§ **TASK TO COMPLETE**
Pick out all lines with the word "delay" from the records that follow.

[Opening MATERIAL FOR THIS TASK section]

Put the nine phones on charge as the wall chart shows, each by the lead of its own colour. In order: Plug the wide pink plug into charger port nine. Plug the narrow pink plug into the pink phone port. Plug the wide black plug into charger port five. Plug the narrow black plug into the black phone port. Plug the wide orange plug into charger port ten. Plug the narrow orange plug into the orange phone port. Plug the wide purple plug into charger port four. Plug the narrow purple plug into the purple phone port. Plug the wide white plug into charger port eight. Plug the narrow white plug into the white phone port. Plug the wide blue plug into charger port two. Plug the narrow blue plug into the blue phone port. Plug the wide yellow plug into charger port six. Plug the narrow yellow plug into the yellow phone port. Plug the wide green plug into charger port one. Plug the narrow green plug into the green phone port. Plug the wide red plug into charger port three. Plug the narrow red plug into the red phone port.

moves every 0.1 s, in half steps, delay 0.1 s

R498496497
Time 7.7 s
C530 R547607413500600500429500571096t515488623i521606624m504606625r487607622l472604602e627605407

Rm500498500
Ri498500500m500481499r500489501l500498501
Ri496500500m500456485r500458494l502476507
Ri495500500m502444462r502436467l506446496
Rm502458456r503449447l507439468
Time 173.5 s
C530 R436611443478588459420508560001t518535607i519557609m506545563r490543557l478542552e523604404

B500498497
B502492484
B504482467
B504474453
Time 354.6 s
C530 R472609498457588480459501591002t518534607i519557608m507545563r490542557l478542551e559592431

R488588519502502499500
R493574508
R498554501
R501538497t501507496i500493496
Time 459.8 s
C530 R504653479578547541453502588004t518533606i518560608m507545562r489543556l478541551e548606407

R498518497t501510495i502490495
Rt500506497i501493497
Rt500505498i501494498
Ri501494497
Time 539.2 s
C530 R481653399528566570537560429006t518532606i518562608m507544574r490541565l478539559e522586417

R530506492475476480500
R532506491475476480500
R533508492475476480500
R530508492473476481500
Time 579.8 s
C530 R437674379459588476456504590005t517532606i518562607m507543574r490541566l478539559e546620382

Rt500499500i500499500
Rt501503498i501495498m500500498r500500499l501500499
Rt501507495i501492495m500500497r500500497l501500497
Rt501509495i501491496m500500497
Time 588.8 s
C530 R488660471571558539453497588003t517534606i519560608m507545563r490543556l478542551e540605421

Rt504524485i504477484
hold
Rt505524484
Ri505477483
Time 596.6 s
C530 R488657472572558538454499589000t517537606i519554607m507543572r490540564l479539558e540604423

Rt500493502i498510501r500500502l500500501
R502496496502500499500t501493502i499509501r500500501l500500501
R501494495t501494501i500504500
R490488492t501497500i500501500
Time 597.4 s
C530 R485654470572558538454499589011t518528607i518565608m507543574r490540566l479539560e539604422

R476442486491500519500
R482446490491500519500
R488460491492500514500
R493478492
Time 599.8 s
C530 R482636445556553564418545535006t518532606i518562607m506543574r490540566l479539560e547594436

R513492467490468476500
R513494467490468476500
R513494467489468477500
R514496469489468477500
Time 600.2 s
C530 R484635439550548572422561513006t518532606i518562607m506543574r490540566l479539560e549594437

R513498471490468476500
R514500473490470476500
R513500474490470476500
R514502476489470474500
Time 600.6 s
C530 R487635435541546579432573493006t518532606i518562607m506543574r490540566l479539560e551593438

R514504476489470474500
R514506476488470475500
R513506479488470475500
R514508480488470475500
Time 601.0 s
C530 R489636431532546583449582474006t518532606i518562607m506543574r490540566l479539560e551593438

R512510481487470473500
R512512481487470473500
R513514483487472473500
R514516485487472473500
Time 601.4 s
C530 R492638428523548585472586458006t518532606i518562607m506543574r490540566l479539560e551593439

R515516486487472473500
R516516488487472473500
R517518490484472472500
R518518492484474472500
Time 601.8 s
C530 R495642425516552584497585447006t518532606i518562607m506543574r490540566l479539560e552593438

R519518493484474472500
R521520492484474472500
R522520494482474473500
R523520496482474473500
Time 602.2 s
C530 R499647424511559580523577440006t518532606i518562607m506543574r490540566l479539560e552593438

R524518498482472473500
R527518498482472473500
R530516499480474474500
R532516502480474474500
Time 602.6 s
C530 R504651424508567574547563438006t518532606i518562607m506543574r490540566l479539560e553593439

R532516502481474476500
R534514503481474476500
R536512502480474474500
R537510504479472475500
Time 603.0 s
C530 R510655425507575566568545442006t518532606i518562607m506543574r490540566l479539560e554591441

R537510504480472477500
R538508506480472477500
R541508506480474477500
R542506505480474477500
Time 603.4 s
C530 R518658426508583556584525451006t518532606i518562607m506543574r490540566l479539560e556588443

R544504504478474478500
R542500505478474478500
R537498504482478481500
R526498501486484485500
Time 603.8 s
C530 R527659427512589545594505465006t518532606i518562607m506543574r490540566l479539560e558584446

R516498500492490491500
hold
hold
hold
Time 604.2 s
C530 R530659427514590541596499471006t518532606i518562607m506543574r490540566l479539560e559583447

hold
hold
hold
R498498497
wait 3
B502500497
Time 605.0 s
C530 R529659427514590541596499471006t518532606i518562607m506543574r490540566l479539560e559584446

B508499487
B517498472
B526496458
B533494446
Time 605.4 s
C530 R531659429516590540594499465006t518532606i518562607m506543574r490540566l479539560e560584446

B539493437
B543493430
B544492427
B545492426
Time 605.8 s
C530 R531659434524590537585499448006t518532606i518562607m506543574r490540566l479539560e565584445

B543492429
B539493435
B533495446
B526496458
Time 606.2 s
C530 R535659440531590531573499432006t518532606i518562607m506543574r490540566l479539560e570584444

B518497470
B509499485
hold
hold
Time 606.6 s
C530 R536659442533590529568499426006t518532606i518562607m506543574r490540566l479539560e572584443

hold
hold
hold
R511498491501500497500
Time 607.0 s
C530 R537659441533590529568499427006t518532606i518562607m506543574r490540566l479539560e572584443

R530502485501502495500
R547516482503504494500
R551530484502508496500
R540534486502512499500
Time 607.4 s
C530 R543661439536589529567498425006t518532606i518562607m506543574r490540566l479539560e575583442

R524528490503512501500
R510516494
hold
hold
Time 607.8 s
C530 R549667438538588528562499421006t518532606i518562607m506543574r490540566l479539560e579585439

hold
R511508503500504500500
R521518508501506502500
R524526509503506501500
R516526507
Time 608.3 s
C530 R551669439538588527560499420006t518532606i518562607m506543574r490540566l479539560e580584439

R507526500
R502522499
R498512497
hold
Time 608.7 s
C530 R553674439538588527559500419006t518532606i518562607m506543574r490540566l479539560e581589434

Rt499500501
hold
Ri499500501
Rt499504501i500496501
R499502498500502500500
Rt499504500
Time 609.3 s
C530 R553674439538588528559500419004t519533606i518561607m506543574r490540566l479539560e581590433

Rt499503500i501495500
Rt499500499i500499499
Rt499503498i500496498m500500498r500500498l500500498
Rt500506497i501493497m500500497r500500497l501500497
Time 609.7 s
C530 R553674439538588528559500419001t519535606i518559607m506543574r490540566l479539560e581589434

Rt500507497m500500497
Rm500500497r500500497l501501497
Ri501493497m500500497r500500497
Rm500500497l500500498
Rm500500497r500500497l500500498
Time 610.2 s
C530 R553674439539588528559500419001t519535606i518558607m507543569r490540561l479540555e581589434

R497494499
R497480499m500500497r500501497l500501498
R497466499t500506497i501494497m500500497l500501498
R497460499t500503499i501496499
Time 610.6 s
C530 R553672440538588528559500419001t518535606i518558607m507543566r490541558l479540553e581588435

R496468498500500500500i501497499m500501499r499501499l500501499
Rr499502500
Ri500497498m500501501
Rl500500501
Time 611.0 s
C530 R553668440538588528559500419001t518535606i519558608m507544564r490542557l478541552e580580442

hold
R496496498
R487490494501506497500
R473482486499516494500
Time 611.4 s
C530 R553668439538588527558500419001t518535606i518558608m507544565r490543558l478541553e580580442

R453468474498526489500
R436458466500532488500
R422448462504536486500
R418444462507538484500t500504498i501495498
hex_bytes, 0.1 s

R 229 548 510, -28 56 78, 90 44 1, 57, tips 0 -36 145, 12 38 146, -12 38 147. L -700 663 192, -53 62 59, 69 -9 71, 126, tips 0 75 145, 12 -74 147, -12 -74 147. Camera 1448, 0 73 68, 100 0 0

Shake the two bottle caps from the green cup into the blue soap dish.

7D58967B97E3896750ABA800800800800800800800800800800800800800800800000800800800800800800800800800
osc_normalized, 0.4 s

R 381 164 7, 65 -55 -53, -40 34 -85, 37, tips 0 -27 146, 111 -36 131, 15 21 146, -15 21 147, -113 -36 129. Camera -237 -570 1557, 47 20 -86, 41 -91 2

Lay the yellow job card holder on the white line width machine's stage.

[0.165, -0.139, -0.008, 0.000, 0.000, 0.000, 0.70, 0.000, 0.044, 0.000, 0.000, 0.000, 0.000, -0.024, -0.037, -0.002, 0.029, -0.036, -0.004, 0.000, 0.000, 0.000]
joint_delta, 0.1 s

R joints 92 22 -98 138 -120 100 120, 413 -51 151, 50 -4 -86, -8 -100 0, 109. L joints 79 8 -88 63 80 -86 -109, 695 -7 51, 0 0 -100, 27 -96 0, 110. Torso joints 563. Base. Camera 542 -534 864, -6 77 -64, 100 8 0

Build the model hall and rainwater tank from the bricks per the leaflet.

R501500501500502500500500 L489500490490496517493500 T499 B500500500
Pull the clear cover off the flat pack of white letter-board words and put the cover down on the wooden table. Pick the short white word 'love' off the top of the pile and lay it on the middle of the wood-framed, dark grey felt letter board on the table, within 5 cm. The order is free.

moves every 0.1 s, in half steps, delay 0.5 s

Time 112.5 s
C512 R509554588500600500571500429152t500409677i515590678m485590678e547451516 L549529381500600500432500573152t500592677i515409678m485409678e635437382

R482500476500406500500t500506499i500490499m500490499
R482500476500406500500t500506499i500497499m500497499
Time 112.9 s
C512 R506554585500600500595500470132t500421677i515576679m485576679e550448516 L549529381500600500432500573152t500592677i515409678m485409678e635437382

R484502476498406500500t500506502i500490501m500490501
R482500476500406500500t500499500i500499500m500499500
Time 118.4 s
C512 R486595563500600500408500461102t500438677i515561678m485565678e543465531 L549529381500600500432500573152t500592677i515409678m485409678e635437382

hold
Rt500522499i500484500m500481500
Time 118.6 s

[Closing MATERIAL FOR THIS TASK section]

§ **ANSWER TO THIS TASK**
moves every 0.1 s, in half steps, delay 0.1 s
moves every 0.1 s, in half steps, delay 0.5 s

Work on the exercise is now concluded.